1. A method of manufacturing an elbow having a center axis that is bent smoothly at a predetermined curvature, the method comprising: preparing a metal material having a through hole; and finishing an inner surface of the through hole using a cutter, having cutting edges around an axis of the cutter and having an outer diameter smaller than a diameter of the through hole, by rotating the cutter to form the inner surface while the cutter is inclined at a constant angle with respect to the metal material and revolving along a helical trajectory, such that any cross-section of the through hole that is parallel to an end surface of the cutter and perpendicular to the center axis of the elbow is cut into a circle, whereas any cross-section of the through hole that is parallel to the end surface of the cutter and not perpendicular to the center axis of the elbow is cut into an oval.

2. The method of claim 1, further comprising machining the metal material such that a tube wall thickness on an outer side of a bend in the elbow is larger than a tube wall thickness on an inner side of the bend in the elbow, wherein the through hole is formed such that a center axis of the through hole is eccentrically located with respect to a center axis of an outer surface of the elbow.

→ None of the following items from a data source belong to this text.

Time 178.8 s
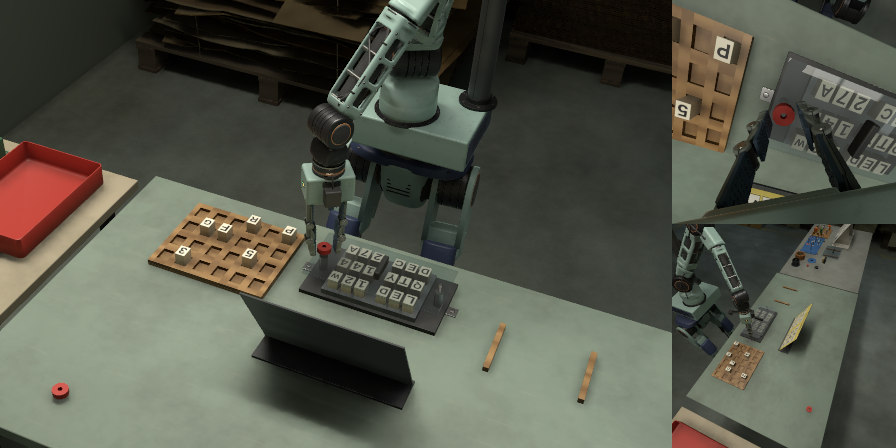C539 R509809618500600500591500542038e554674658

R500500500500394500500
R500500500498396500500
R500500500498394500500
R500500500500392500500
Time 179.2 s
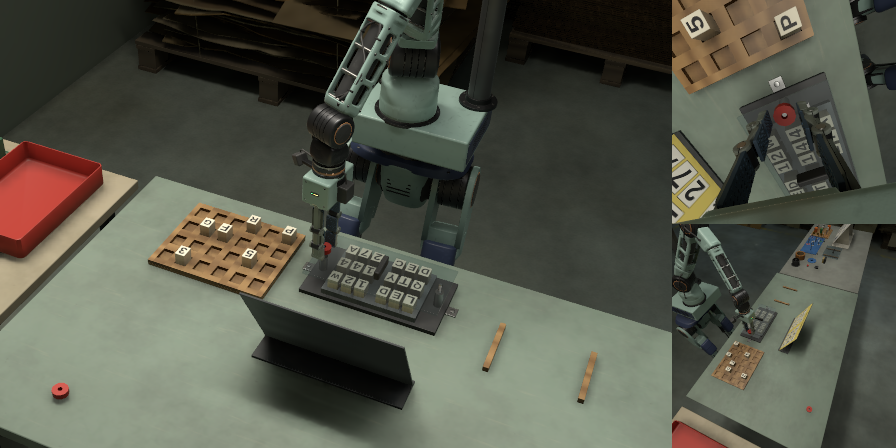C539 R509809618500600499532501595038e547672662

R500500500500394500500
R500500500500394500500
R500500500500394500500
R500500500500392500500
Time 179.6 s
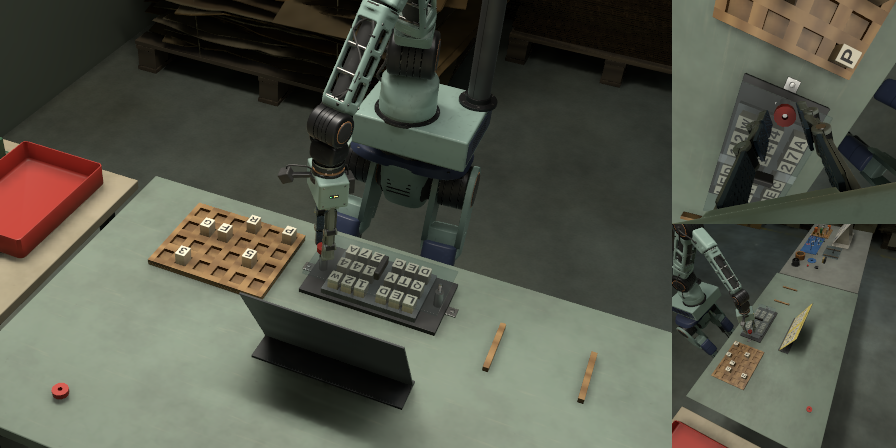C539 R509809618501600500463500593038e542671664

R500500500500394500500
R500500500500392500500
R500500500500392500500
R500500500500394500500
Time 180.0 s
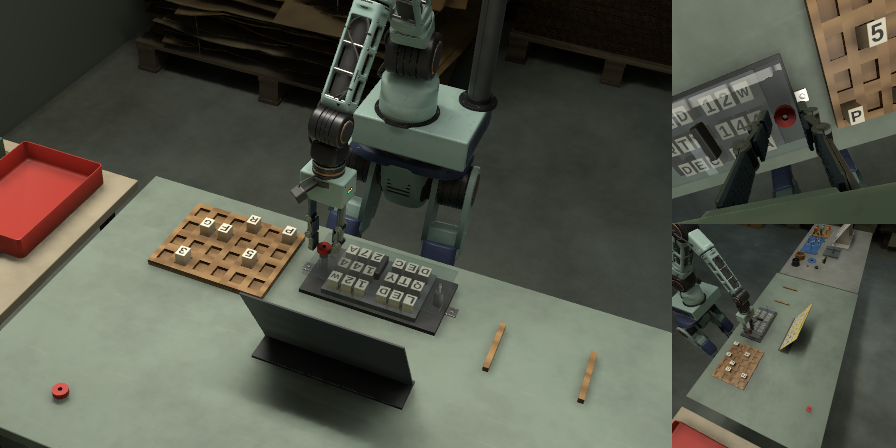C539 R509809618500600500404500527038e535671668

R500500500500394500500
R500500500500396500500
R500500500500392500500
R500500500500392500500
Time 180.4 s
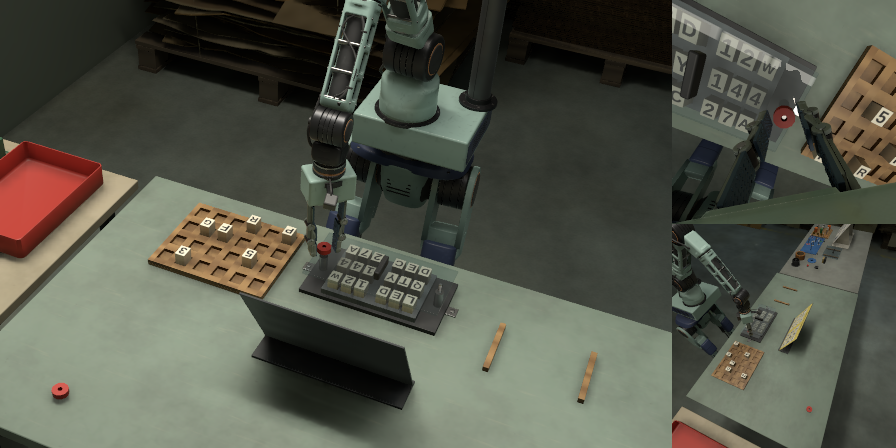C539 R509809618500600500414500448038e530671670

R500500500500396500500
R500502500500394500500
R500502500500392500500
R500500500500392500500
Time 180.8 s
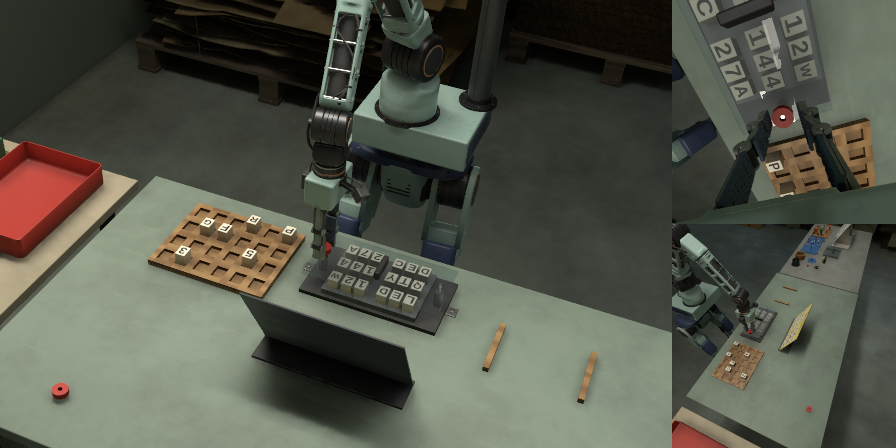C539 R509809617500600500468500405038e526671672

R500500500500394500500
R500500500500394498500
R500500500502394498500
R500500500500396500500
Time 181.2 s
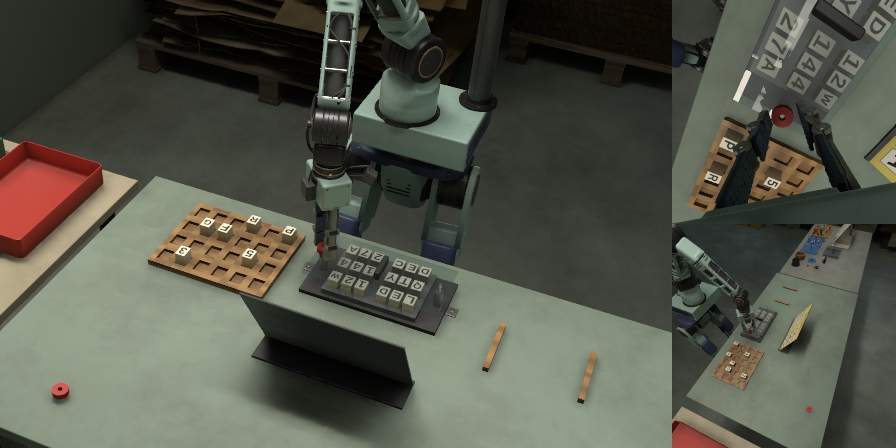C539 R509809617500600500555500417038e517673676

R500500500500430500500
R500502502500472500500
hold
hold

3. The method of claim 2, wherein the through hole is formed and finished such that the outer side of the bend is located at a position separated by 180 from a position of the inner side of the bend.

4. The method of claim 2, wherein the through hole is formed and finished such that a wall thickness of the elbow gradually increases from the inner side of the bend to the outer side of the bend.

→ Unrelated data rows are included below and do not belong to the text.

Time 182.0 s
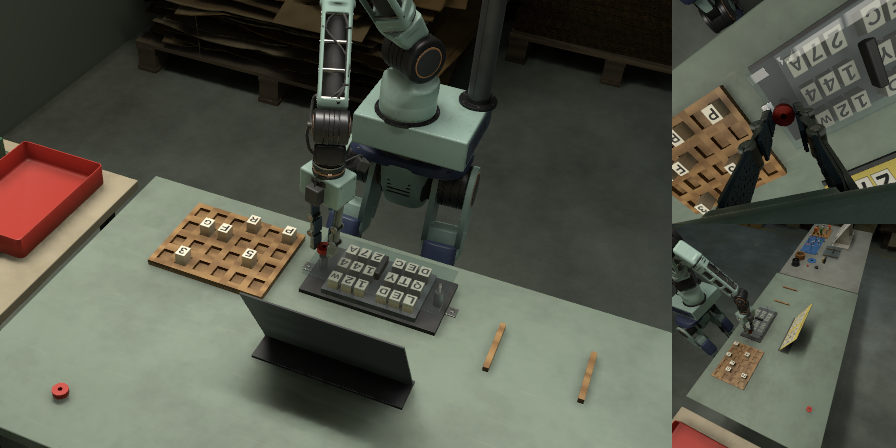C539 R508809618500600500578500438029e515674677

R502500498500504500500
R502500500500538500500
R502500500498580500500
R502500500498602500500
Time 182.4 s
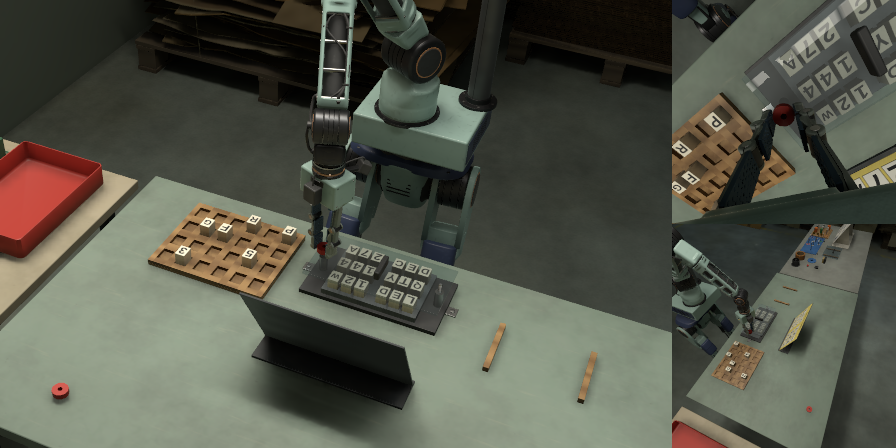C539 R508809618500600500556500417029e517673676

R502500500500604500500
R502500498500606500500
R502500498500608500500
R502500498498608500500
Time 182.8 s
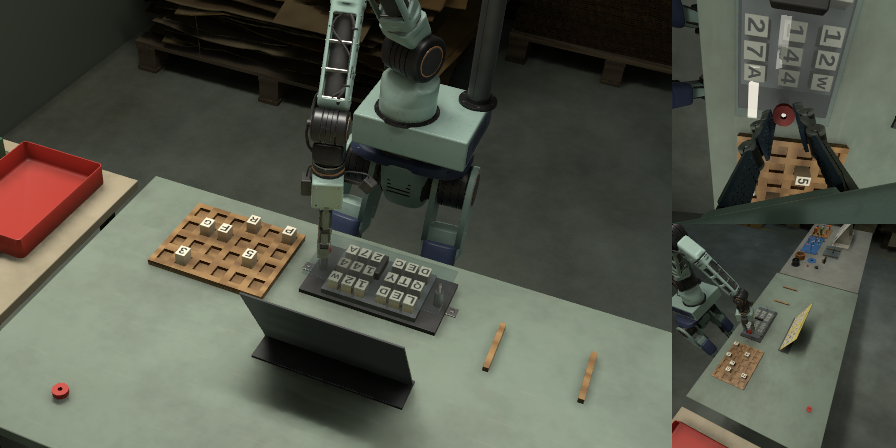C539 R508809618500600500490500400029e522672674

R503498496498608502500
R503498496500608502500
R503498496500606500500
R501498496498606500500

5. The method of claim 2, wherein the through hole is formed and finished such that the tube wall thickness on the outer side of the bend is larger than the tube wall thickness on the inner side of the bend.

6. The method of claim 1, wherein the through hole is formed and finished such that the through hole has a center axis that is bent smoothly at a predetermined curvature, without any machining remainder part inside and having a cross section, orthogonal to the center axis, that is a true circle, and wherein the method further comprises machining the metal material to comprise a straight part on at least one end side of the elbow.

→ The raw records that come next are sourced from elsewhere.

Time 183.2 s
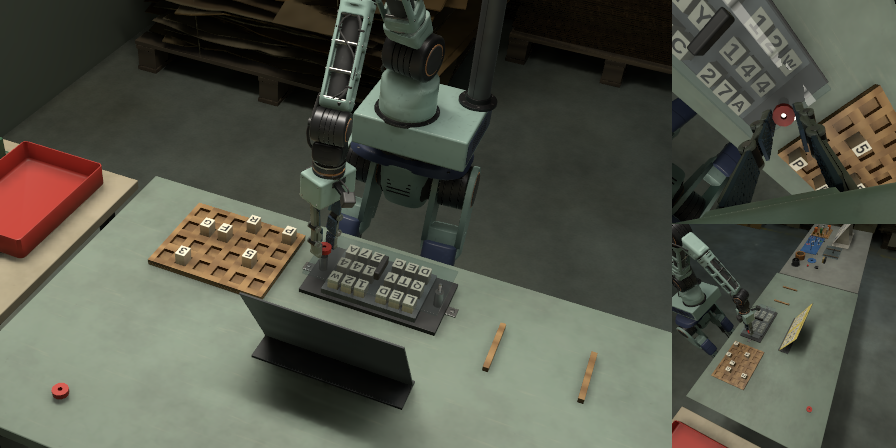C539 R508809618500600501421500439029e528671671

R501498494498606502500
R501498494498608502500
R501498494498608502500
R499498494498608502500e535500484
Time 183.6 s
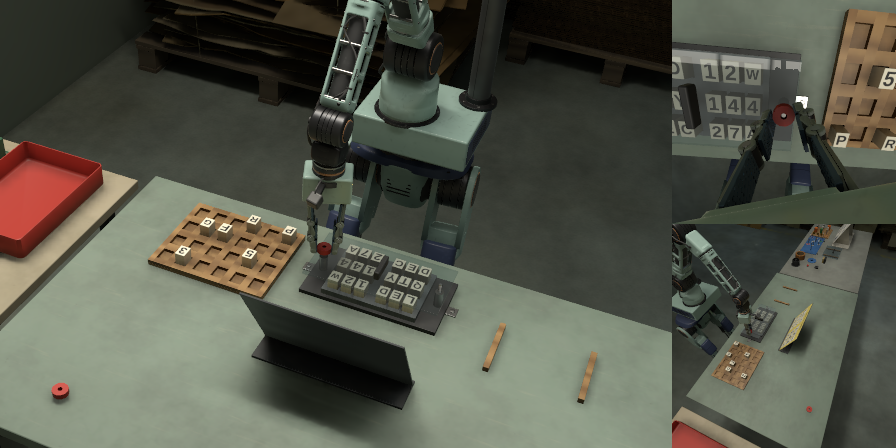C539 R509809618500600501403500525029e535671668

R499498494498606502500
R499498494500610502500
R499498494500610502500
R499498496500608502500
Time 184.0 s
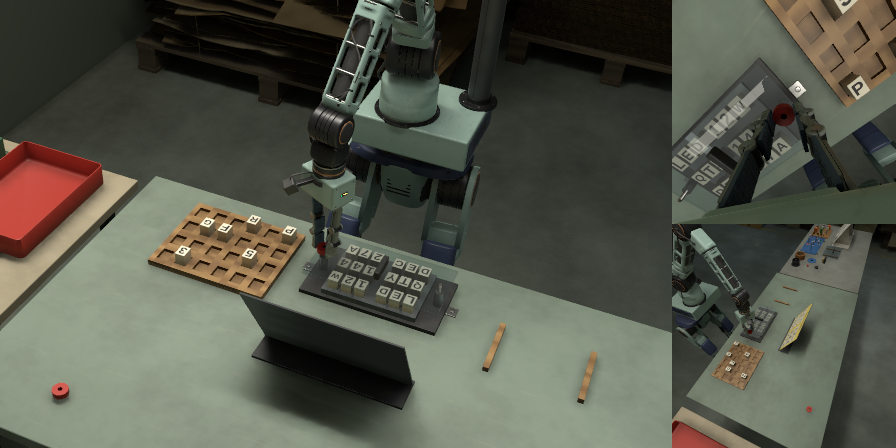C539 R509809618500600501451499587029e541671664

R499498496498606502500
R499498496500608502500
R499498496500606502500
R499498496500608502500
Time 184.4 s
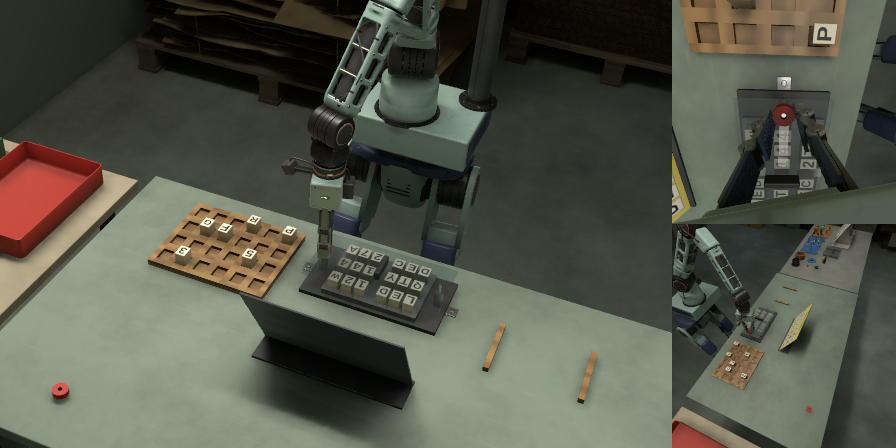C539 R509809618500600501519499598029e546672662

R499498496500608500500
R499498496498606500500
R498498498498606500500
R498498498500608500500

7. The method of claim 1, further comprising machining the metal material to comprise integral flanges at both end portions of the elbow.

8. A method of manufacturing an elbow having a center axis that is bent smoothly at a predetermined curvature, the method comprising: preparing a metal material having a through hole; and finishing an inner surface of the through hole using a cutter, having cutting edges around an axis of the cutter and having an outer diameter smaller than a diameter of the through hole, by rotating the cutter to form the inner surface while the cutter is inclined at a constant angle with respect to the metal material and revolving along a helical trajectory, such that each cross-section of the through hole that is parallel to an end surface of the cutter and not perpendicular to the center axis of the elbow is cut into an oval, and such oval cross sections include a first oval cross-section and a second oval cross-section, and the first oval cross-section of the through hole is different in size and shape from the second oval cross-sections of the through hole.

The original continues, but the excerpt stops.